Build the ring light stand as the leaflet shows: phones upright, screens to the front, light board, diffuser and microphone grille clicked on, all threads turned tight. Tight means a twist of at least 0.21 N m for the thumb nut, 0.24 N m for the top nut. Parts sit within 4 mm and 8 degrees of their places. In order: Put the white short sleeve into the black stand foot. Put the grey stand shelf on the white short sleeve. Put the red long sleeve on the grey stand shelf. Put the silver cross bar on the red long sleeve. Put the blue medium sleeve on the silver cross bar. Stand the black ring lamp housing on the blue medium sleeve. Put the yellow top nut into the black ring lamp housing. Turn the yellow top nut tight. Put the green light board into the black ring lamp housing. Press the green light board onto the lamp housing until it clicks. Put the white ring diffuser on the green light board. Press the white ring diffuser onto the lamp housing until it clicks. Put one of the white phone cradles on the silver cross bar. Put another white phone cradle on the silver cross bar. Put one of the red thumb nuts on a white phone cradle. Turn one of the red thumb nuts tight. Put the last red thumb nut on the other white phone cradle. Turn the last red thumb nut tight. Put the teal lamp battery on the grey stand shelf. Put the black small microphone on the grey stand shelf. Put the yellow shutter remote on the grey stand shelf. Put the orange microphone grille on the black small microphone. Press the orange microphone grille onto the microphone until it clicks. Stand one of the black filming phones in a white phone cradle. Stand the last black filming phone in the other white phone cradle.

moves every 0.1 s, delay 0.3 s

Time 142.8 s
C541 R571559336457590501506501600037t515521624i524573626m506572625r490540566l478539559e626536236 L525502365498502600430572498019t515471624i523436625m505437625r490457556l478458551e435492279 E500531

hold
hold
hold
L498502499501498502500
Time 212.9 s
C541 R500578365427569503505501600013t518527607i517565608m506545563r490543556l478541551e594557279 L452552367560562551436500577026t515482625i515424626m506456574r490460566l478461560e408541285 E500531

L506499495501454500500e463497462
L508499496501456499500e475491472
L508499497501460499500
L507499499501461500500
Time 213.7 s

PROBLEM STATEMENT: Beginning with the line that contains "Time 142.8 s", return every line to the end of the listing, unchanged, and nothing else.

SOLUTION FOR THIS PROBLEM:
Time 142.8 s
C541 R571559336457590501506501600037t515521624i524573626m506572625r490540566l478539559e626536236 L525502365498502600430572498019t515471624i523436625m505437625r490457556l478458551e435492279 E500531

hold
hold
hold
L498502499501498502500
Time 212.9 s
C541 R500578365427569503505501600013t518527607i517565608m506545563r490543556l478541551e594557279 L452552367560562551436500577026t515482625i515424626m506456574r490460566l478461560e408541285 E500531

L506499495501454500500e463497462
L508499496501456499500e475491472
L508499497501460499500
L507499499501461500500
Time 213.7 s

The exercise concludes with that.